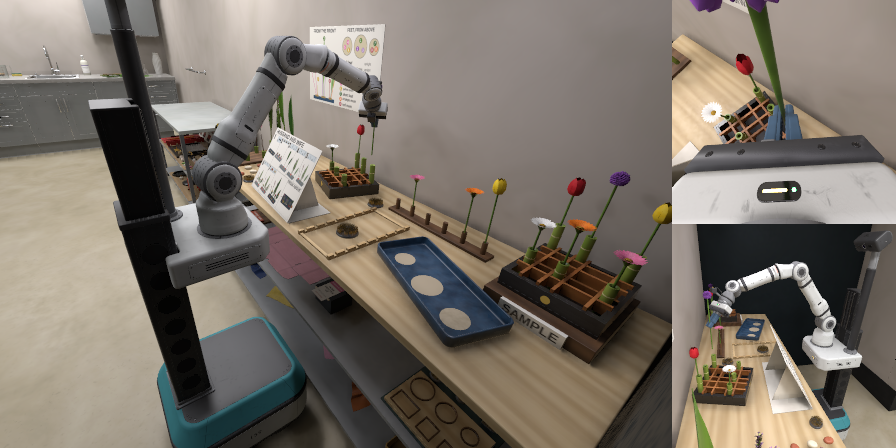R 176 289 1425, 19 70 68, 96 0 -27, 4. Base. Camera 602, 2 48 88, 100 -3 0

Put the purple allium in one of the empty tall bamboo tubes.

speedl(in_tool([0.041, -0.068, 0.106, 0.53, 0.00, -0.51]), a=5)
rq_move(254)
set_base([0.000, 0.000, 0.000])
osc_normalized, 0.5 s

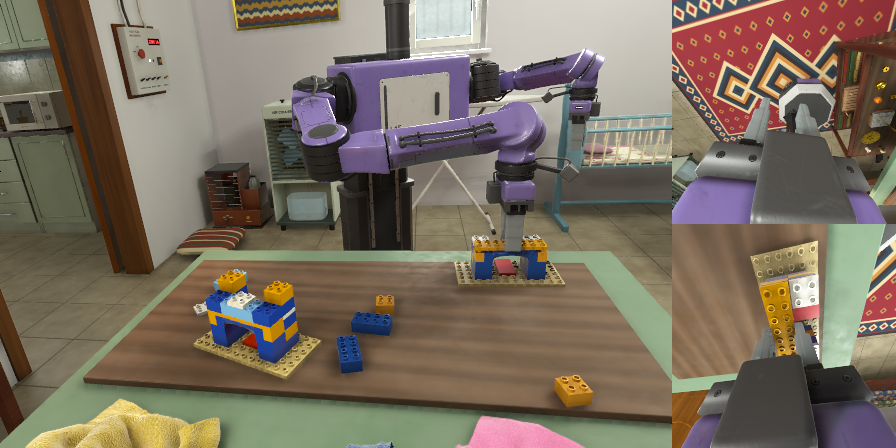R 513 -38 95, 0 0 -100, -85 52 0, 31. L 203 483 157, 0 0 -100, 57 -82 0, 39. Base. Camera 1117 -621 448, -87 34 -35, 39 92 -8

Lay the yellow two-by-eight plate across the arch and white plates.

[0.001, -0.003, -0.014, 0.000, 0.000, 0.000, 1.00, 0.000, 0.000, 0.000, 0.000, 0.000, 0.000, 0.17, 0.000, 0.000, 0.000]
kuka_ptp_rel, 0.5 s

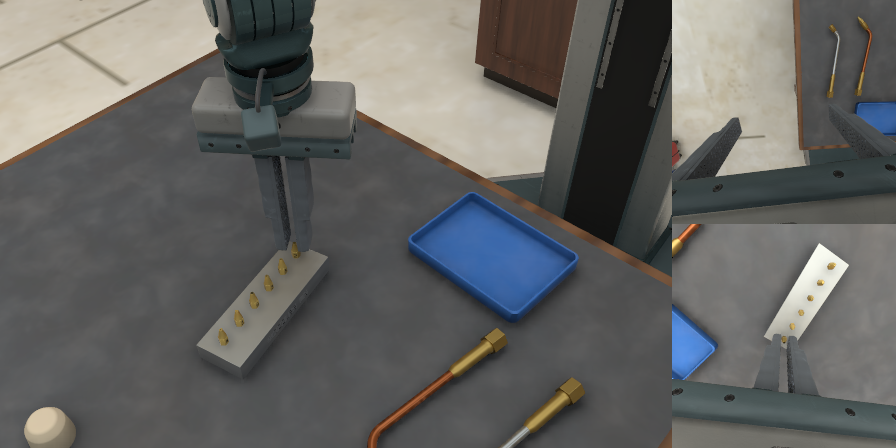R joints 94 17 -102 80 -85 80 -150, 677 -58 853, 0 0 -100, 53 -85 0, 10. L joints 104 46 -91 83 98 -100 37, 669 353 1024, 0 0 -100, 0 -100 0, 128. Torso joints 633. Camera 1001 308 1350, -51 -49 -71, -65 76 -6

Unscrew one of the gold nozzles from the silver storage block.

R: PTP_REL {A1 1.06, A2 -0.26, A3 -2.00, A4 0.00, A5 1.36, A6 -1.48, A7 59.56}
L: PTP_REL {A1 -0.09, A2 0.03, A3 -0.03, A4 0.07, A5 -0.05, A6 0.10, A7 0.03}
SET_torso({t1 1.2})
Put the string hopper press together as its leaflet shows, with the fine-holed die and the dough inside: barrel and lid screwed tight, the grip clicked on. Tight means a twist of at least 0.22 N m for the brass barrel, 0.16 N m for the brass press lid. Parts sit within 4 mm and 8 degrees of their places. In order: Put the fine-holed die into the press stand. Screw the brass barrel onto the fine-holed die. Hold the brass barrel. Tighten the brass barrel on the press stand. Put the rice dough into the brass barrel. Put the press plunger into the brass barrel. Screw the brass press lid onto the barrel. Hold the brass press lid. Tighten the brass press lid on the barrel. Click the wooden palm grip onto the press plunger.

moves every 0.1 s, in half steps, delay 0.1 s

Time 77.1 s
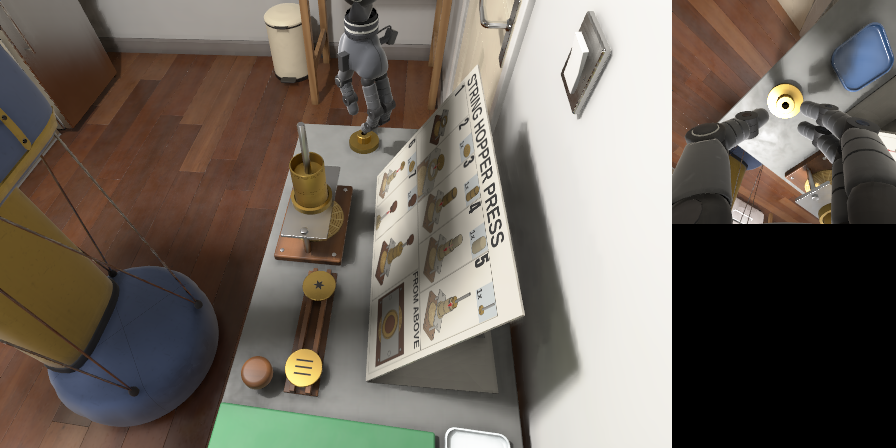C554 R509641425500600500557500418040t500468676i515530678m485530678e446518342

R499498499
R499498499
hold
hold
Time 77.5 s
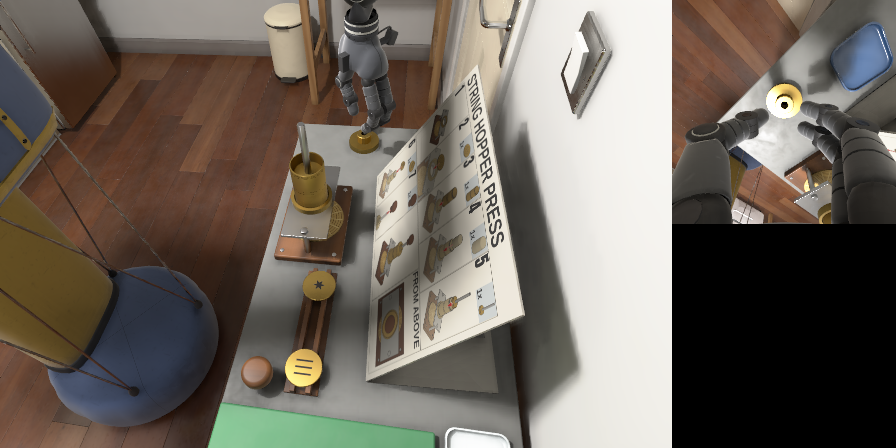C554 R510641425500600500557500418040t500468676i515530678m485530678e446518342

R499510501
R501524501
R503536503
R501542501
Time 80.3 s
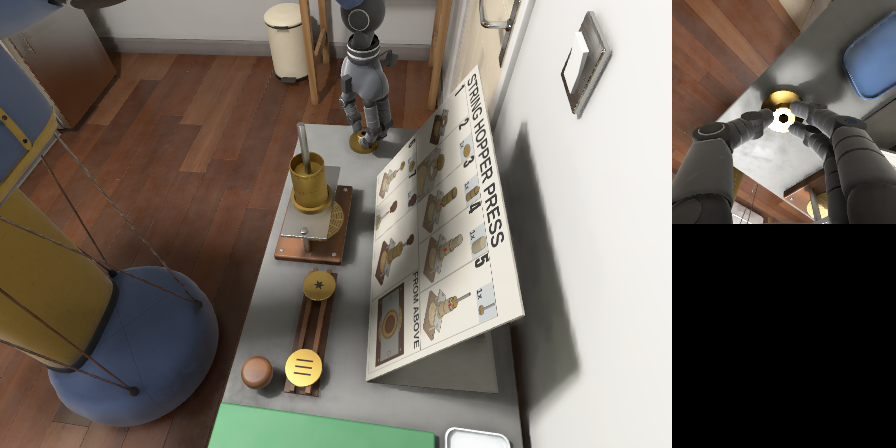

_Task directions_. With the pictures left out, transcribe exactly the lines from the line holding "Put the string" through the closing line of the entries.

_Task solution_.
Put the string hopper press together as its leaflet shows, with the fine-holed die and the dough inside: barrel and lid screwed tight, the grip clicked on. Tight means a twist of at least 0.22 N m for the brass barrel, 0.16 N m for the brass press lid. Parts sit within 4 mm and 8 degrees of their places. In order: Put the fine-holed die into the press stand. Screw the brass barrel onto the fine-holed die. Hold the brass barrel. Tighten the brass barrel on the press stand. Put the rice dough into the brass barrel. Put the press plunger into the brass barrel. Screw the brass press lid onto the barrel. Hold the brass press lid. Tighten the brass press lid on the barrel. Click the wooden palm grip onto the press plunger.

moves every 0.1 s, in half steps, delay 0.1 s

Time 77.1 s
C554 R509641425500600500557500418040t500468676i515530678m485530678e446518342

R499498499
R499498499
hold
hold
Time 77.5 s
C554 R510641425500600500557500418040t500468676i515530678m485530678e446518342

R499510501
R501524501
R503536503
R501542501
Time 80.3 s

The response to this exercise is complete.